Addressing audiences of rice farmers, he openly warned that the benefits of CPP rule-particularly its infrastructure projects and patronage of Buddhism-will come to an end if he loses power. "If people don't vote for [the CPP], we will be disheartened and will stop giving," he said during the inauguration of a national road in March. "All projects will be eliminated. ... Even a project like pumping water to dry farms." The next month he even warned of "internal war" if the opposition came to power.

In the context of a close-fought poll, Rainsy's return to Cambodia presents both pitfalls and opportunities for the opposition. Some observers think that by energizing the CNRP campaign, it will help the opposition build on the 29 out of 123 seats it currently holds in the National Assembly. "It will give the party a big boost," said Lao Mong Hay, an independent political analyst. "This party has generated what might be called a mass movement for change across the country, and it has been gaining momentum during the absence of its leader."

But Rainsy's return could also benefit the wily Hun Sen, who as always has his eye on the long game. Elections are always a magnet for international attention, and with the spotlight glaring some kind of political arrangement to secure Rainsy's return was always likely for the sake of appearances. But will the attention be sustained after the polls?

In February 2006, a year after Rainsy was hounded out of Cambodia by defamation lawsuits brought by Hun Sen and his then-coalition partner Prince Norodom Ranariddh, he received a royal pardon and returned hailing a "new chapter in Cambodian history". A few years later, after the CPP secured a landslide electoral victory in 2008, the government tightened the screws again by dragging journalists and opposition figures through the courts. Following his border post stunt in October 2009, Rainsy himself was forced back into exile.

Optimistic observers hold out hope that this time things will be different. "The pressure has been mounting over time," said Lao Mong Hay. "It seems America means business."

But history suggests otherwise. As Hun Sen has consolidated his control over the past 20 years, he has repeatedly used "royal" pardons as a means of resetting the status quo by defusing pressure from abroad and extracting political concessions from his rivals. In 2006, Rainsy offered a public apology to Hun Sen and Ranariddh in return for his pardon. The currency on offer this time is legitimacy: Rainsy's presence is set to boost the credibility of what will remain a seriously flawed election.

Rainsy himself has warned that "the mere fact of my return does not create a free and fair election for Cambodia". But Hun Sen knows that the main question for foreign governments is not whether the election will be "fair" in absolute terms - no election since 1993 really has been - but rather whether the poll is fair enough.

Ou Virak, president of the Cambodian Centre of Human Rights, said prior to Rainsy's pardon that based on past practice foreign governments - having long learned to live with Hun Sen - will admit "irregularities" in the vote but probably accept the result. "My view is that the donors ... will see the injustice, will complain about it, but will never ever take a stand," he said.

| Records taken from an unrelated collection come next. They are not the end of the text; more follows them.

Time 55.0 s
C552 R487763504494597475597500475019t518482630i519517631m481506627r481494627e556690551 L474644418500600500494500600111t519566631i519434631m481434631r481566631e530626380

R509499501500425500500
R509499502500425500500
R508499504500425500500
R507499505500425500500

In 20 years, Hun Sen has lowered democratic expectations to such a degree that the mere presence of an opposition leader on Cambodian soil may now be enough get it over the line. Foreign Minister Hor Namhong has already claimed that Rainsy's presence is in itself a guarantee of a "free and fair" poll.

With or without Rainsy, the real long-term danger for the CPP will be maintaining the political momentum generated by its own propaganda. Hun Sen is characterized in increasingly superhuman terms-as a military genius, a political mastermind, and man of overweening merit who rains blessings on the people.

It is a myth that can only really be perpetuated by ever-greater margins of electoral victory. If Rainsy and his reinvigorated party are able to eat into the CPP's rural vote-bank, it is possible that Hun Sen's carefully cultivated aura of invincibility might slowly, if imperceptibly, begin to fade. If that were the case, the gamble of Rainsy's return might just be worth it.